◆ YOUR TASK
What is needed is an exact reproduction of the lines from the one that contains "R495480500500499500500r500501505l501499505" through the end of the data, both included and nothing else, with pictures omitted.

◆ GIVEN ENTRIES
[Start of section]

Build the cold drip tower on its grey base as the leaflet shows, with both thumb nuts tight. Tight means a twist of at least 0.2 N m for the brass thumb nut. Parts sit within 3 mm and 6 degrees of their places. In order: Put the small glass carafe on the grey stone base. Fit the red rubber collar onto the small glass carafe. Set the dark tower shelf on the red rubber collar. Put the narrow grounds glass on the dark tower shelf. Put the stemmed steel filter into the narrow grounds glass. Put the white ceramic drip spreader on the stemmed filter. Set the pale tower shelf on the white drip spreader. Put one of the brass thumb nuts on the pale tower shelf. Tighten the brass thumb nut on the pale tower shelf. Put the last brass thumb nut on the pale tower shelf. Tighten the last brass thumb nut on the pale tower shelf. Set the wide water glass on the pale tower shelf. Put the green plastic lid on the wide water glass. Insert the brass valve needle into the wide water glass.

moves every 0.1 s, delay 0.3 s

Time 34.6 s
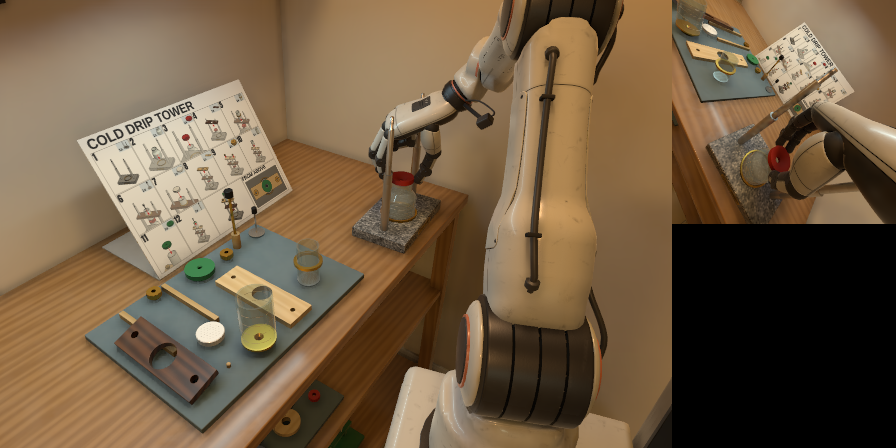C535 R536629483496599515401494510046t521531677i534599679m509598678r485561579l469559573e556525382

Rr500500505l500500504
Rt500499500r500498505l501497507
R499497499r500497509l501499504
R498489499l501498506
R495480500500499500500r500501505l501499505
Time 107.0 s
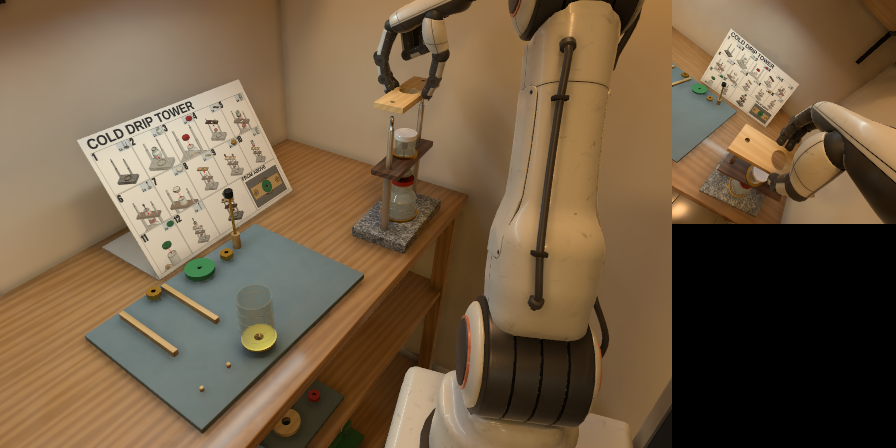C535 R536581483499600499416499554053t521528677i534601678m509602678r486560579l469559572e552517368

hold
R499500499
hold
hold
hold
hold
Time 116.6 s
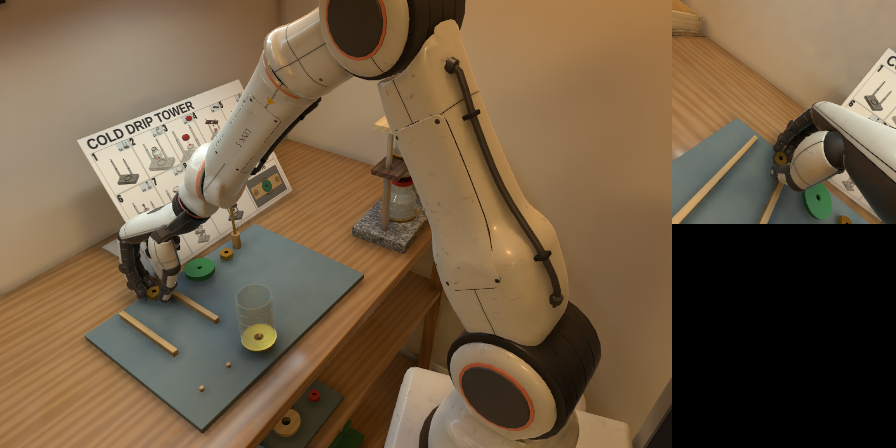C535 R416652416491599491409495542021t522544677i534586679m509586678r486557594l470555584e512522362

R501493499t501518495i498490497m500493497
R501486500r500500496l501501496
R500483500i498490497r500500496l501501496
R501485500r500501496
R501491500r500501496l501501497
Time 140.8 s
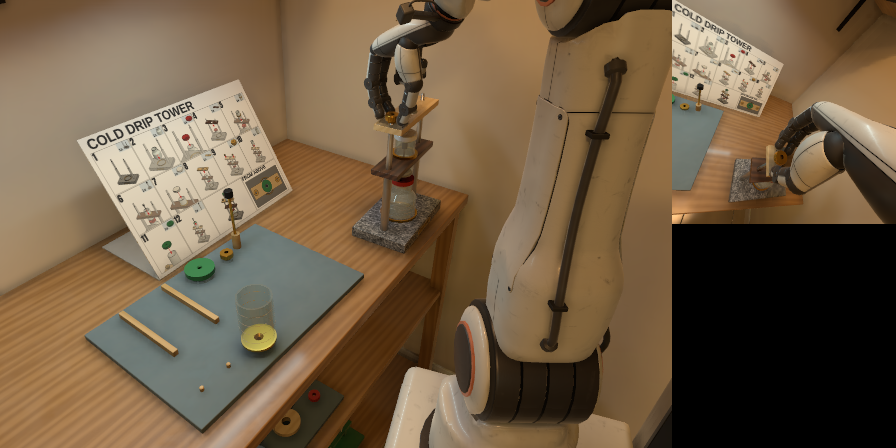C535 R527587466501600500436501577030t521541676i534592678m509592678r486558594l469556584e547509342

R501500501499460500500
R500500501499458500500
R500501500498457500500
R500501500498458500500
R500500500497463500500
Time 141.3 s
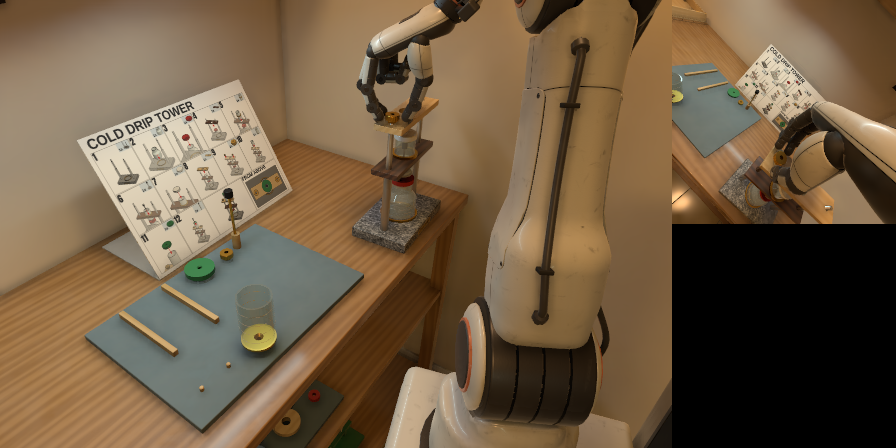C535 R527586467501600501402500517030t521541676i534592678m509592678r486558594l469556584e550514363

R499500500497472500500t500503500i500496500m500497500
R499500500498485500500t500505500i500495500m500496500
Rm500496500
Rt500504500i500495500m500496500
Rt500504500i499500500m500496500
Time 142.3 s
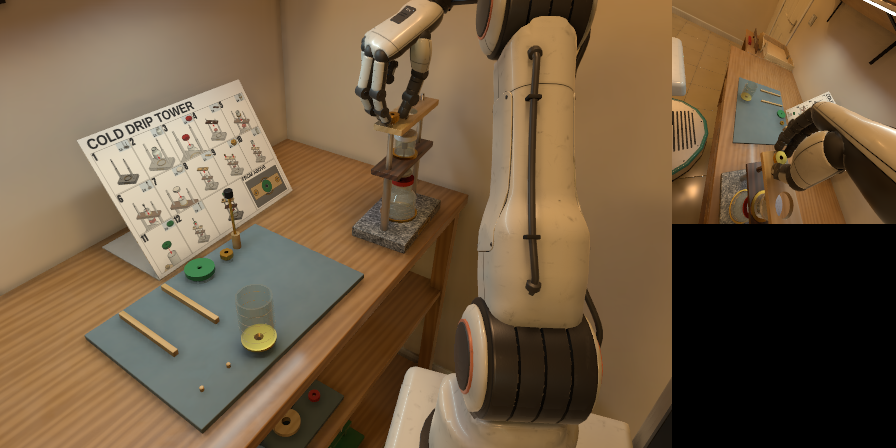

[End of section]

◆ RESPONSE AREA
R495480500500499500500r500501505l501499505
Time 107.0 s
C535 R536581483499600499416499554053t521528677i534601678m509602678r486560579l469559572e552517368

hold
R499500499
hold
hold
hold
hold
Time 116.6 s
C535 R416652416491599491409495542021t522544677i534586679m509586678r486557594l470555584e512522362

R501493499t501518495i498490497m500493497
R501486500r500500496l501501496
R500483500i498490497r500500496l501501496
R501485500r500501496
R501491500r500501496l501501497
Time 140.8 s
C535 R527587466501600500436501577030t521541676i534592678m509592678r486558594l469556584e547509342

R501500501499460500500
R500500501499458500500
R500501500498457500500
R500501500498458500500
R500500500497463500500
Time 141.3 s
C535 R527586467501600501402500517030t521541676i534592678m509592678r486558594l469556584e550514363

R499500500497472500500t500503500i500496500m500497500
R499500500498485500500t500505500i500495500m500496500
Rm500496500
Rt500504500i500495500m500496500
Rt500504500i499500500m500496500
Time 142.3 s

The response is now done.